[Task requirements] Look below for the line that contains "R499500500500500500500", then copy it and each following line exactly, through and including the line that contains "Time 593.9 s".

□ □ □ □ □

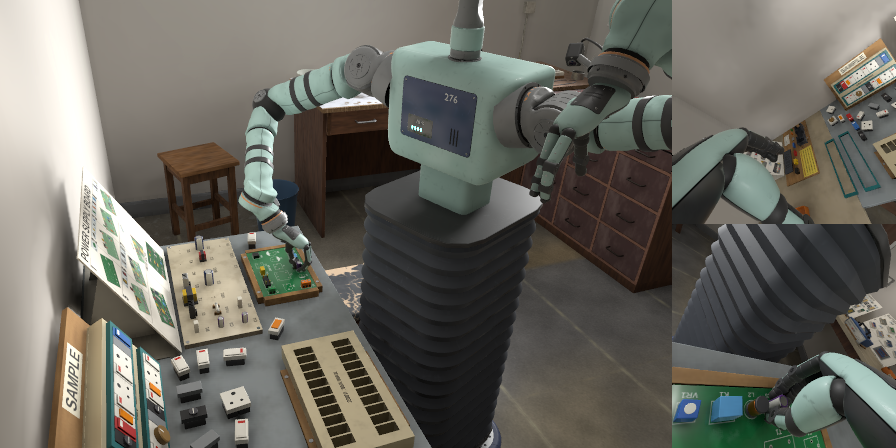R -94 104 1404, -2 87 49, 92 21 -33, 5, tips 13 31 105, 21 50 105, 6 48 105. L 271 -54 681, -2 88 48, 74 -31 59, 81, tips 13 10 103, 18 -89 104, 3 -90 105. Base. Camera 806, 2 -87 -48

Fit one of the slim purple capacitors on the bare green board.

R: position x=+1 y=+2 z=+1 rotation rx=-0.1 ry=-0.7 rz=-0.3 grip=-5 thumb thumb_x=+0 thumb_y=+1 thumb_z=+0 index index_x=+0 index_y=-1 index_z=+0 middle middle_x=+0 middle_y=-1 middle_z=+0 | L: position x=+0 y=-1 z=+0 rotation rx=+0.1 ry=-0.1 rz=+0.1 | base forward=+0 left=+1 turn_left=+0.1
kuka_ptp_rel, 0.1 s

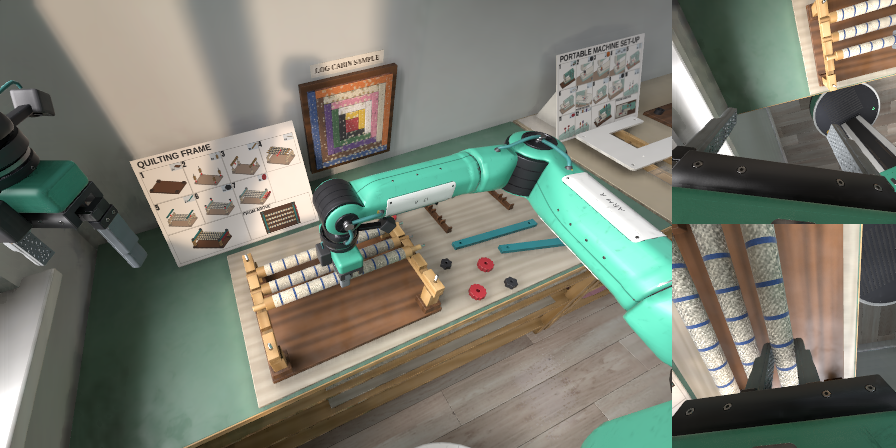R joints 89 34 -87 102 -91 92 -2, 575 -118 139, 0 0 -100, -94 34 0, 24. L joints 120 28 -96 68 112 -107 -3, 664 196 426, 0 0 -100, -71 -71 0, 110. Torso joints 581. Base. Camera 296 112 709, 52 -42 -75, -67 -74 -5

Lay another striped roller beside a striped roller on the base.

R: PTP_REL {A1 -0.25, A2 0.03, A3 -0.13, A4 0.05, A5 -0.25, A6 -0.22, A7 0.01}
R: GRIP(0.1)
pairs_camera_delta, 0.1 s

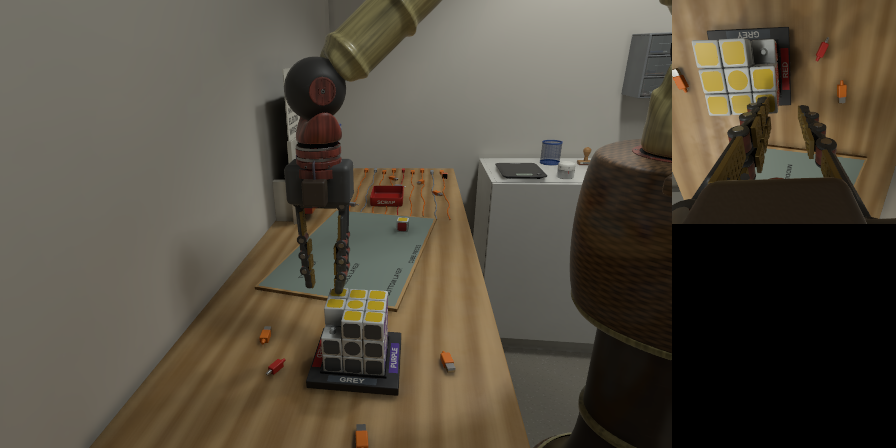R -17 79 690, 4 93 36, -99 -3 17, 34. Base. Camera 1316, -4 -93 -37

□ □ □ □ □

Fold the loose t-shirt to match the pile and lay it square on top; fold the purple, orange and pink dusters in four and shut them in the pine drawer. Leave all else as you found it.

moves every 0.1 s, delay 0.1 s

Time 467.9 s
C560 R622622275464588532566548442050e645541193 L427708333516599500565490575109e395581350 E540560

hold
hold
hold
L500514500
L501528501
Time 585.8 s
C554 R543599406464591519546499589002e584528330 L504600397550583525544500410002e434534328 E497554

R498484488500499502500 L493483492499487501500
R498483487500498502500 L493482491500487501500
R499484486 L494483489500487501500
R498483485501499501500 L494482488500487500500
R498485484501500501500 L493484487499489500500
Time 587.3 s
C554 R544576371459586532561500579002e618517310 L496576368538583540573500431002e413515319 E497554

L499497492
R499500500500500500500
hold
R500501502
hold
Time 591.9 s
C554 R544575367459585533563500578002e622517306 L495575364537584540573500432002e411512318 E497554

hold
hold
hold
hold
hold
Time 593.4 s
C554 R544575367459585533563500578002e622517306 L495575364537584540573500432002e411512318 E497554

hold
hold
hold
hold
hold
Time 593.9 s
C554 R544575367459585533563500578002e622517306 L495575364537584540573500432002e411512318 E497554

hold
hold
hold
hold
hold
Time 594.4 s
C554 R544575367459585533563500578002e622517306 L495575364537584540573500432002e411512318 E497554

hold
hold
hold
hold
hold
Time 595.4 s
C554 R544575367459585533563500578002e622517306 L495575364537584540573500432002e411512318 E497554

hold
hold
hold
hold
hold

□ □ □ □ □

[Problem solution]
R499500500500500500500
hold
R500501502
hold
Time 591.9 s
C554 R544575367459585533563500578002e622517306 L495575364537584540573500432002e411512318 E497554

hold
hold
hold
hold
hold
Time 593.4 s
C554 R544575367459585533563500578002e622517306 L495575364537584540573500432002e411512318 E497554

hold
hold
hold
hold
hold
Time 593.9 s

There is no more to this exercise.